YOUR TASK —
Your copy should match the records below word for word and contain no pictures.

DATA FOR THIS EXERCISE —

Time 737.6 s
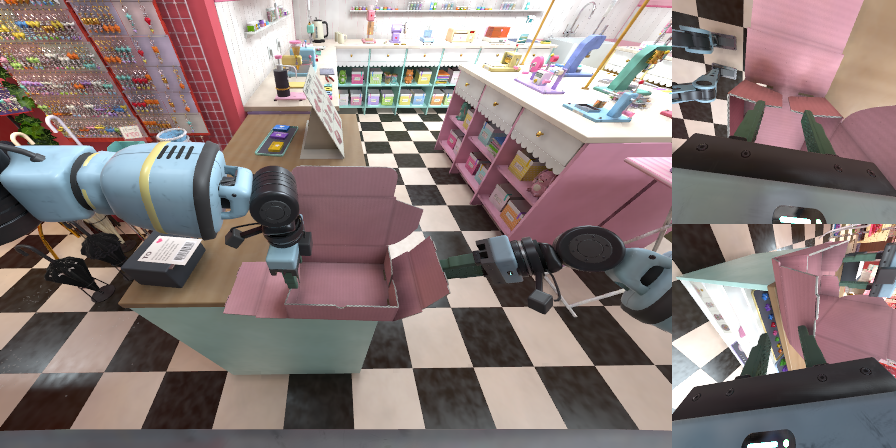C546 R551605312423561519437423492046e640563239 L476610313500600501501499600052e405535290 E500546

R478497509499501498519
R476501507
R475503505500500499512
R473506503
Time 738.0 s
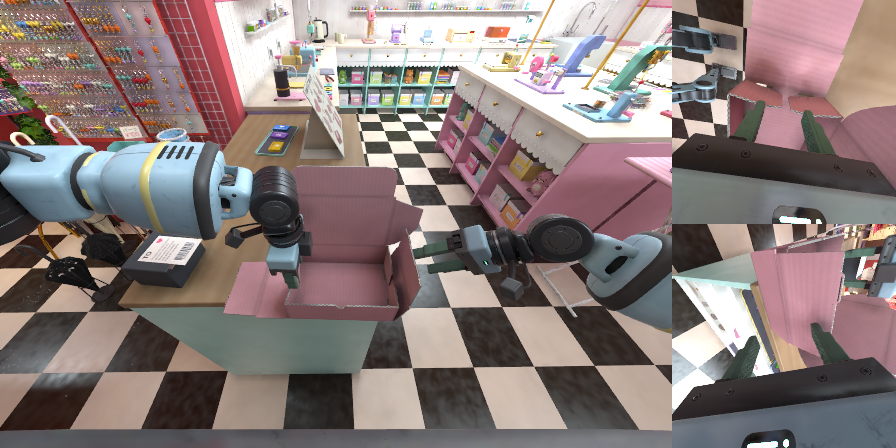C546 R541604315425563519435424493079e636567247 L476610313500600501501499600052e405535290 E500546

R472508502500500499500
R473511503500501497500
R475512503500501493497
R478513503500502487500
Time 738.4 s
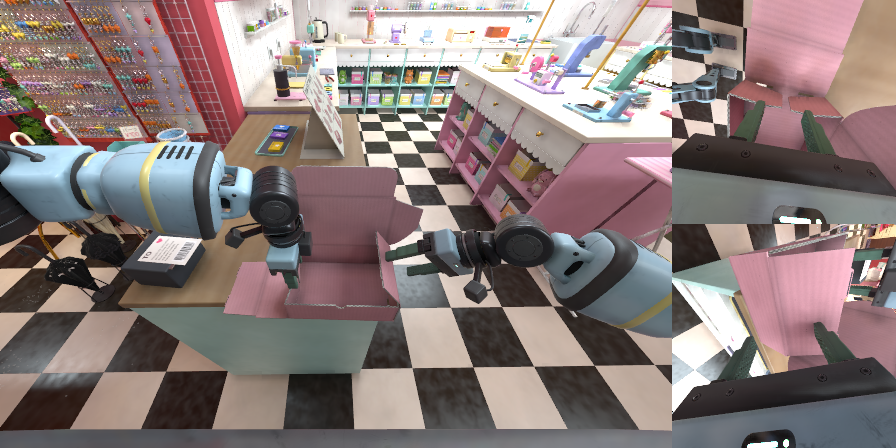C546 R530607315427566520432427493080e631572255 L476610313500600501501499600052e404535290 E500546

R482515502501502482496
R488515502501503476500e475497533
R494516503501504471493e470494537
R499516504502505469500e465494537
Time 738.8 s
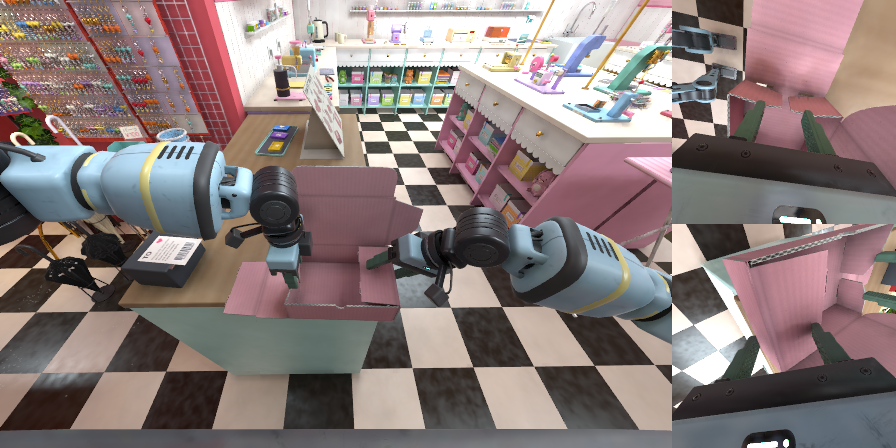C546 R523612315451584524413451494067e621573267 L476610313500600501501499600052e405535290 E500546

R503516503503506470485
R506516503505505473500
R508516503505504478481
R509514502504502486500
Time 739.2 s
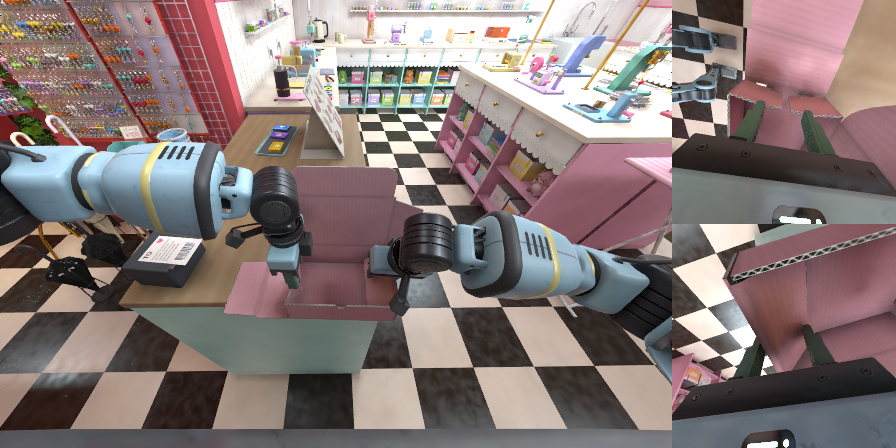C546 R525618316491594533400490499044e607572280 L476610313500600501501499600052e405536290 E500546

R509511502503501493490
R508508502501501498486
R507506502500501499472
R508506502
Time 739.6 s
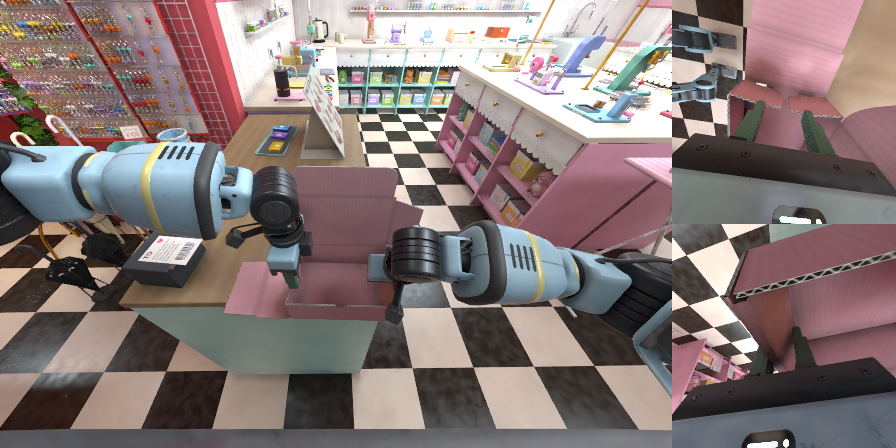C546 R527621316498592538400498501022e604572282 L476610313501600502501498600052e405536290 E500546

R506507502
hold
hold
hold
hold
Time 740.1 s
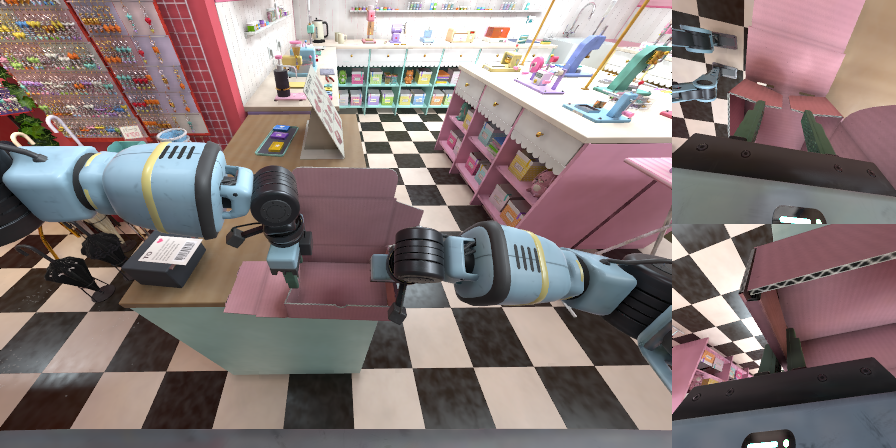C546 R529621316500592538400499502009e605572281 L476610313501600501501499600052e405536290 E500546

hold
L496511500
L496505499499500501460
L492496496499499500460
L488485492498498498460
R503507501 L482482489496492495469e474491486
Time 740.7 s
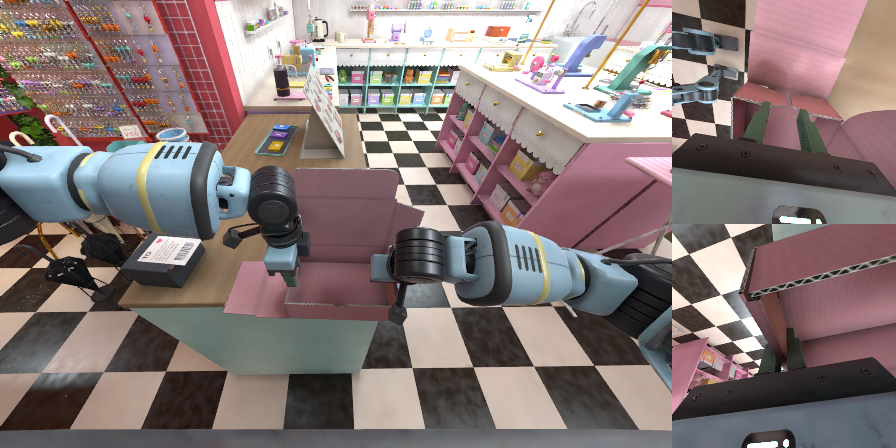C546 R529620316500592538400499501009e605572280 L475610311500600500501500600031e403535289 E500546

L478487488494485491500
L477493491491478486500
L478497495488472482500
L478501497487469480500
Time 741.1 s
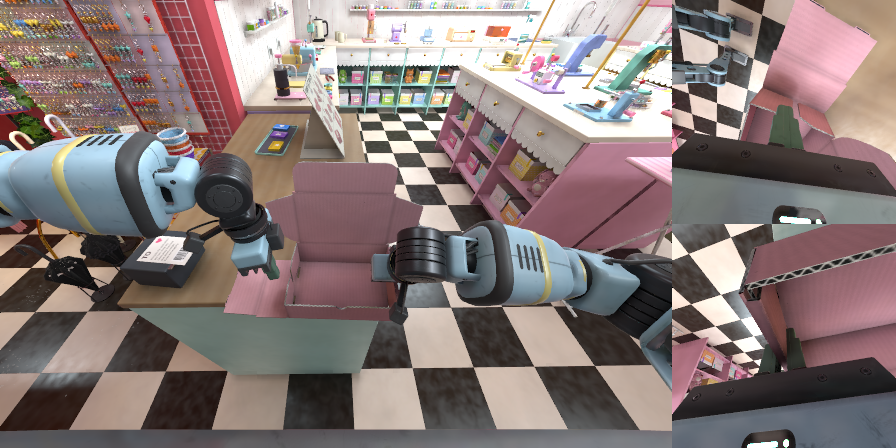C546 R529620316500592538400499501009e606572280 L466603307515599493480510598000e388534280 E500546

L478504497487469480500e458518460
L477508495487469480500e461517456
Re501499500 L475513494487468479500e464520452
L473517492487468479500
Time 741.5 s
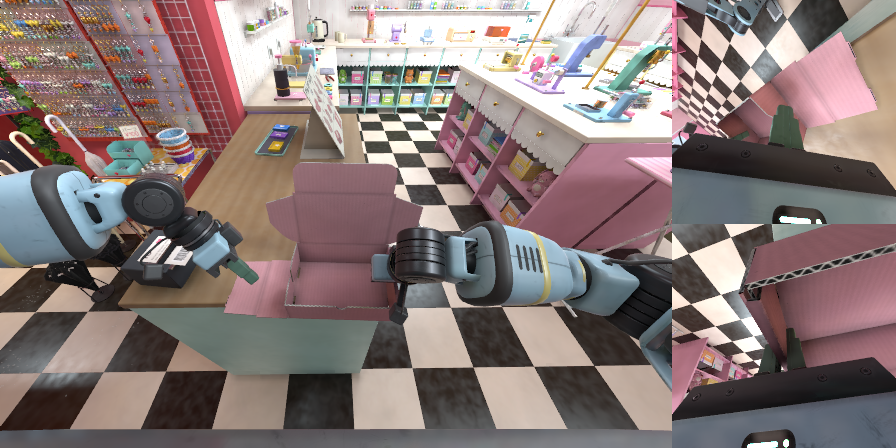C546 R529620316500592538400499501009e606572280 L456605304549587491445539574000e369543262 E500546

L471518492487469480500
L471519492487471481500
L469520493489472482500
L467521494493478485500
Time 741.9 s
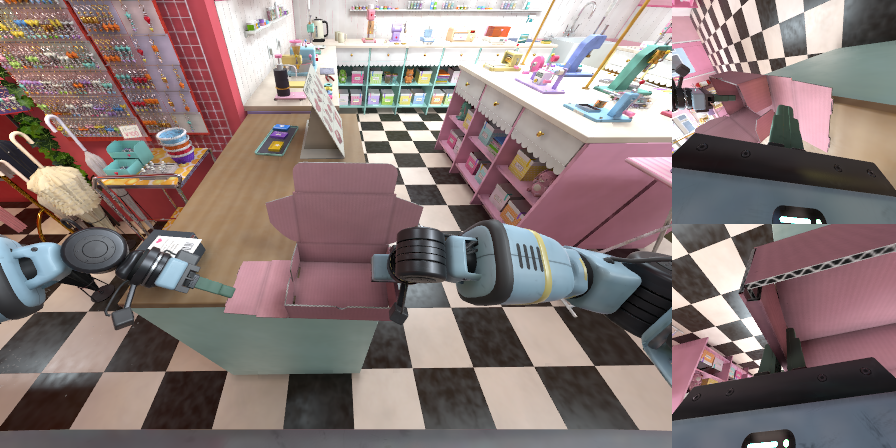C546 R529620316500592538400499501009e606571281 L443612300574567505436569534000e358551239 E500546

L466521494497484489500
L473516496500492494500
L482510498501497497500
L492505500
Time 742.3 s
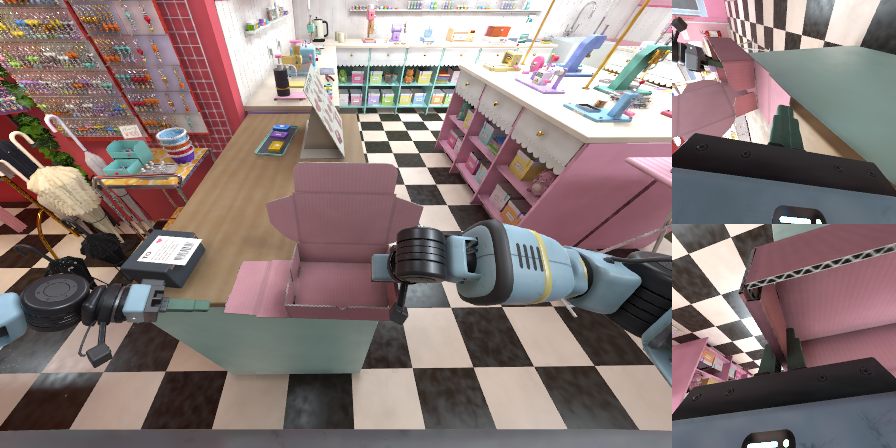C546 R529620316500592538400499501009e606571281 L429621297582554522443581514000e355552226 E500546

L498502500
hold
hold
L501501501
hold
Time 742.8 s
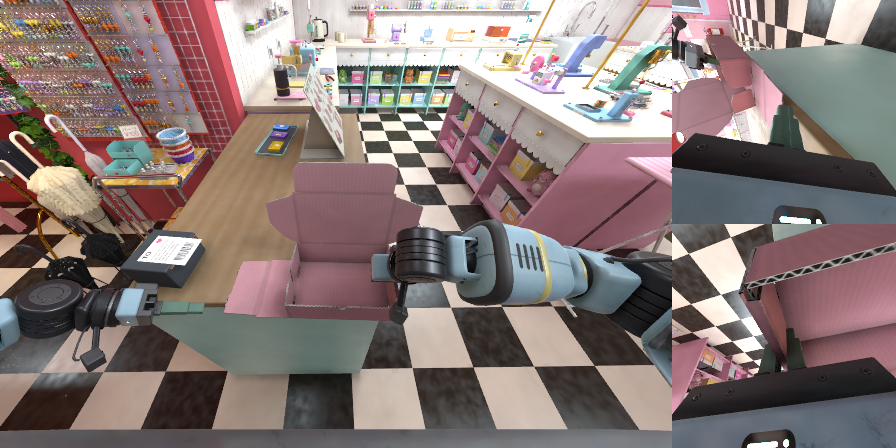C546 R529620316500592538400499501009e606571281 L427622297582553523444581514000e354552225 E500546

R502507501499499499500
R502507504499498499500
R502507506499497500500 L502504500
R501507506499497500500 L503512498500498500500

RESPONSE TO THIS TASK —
Time 737.6 s
C546 R551605312423561519437423492046e640563239 L476610313500600501501499600052e405535290 E500546

R478497509499501498519
R476501507
R475503505500500499512
R473506503
Time 738.0 s
C546 R541604315425563519435424493079e636567247 L476610313500600501501499600052e405535290 E500546

R472508502500500499500
R473511503500501497500
R475512503500501493497
R478513503500502487500
Time 738.4 s
C546 R530607315427566520432427493080e631572255 L476610313500600501501499600052e404535290 E500546

R482515502501502482496
R488515502501503476500e475497533
R494516503501504471493e470494537
R499516504502505469500e465494537
Time 738.8 s
C546 R523612315451584524413451494067e621573267 L476610313500600501501499600052e405535290 E500546

R503516503503506470485
R506516503505505473500
R508516503505504478481
R509514502504502486500
Time 739.2 s
C546 R525618316491594533400490499044e607572280 L476610313500600501501499600052e405536290 E500546

R509511502503501493490
R508508502501501498486
R507506502500501499472
R508506502
Time 739.6 s
C546 R527621316498592538400498501022e604572282 L476610313501600502501498600052e405536290 E500546

R506507502
hold
hold
hold
hold
Time 740.1 s
C546 R529621316500592538400499502009e605572281 L476610313501600501501499600052e405536290 E500546

hold
L496511500
L496505499499500501460
L492496496499499500460
L488485492498498498460
R503507501 L482482489496492495469e474491486
Time 740.7 s
C546 R529620316500592538400499501009e605572280 L475610311500600500501500600031e403535289 E500546

L478487488494485491500
L477493491491478486500
L478497495488472482500
L478501497487469480500
Time 741.1 s
C546 R529620316500592538400499501009e606572280 L466603307515599493480510598000e388534280 E500546

L478504497487469480500e458518460
L477508495487469480500e461517456
Re501499500 L475513494487468479500e464520452
L473517492487468479500
Time 741.5 s
C546 R529620316500592538400499501009e606572280 L456605304549587491445539574000e369543262 E500546

L471518492487469480500
L471519492487471481500
L469520493489472482500
L467521494493478485500
Time 741.9 s
C546 R529620316500592538400499501009e606571281 L443612300574567505436569534000e358551239 E500546

L466521494497484489500
L473516496500492494500
L482510498501497497500
L492505500
Time 742.3 s
C546 R529620316500592538400499501009e606571281 L429621297582554522443581514000e355552226 E500546

L498502500
hold
hold
L501501501
hold
Time 742.8 s
C546 R529620316500592538400499501009e606571281 L427622297582553523444581514000e354552225 E500546

R502507501499499499500
R502507504499498499500
R502507506499497500500 L502504500
R501507506499497500500 L503512498500498500500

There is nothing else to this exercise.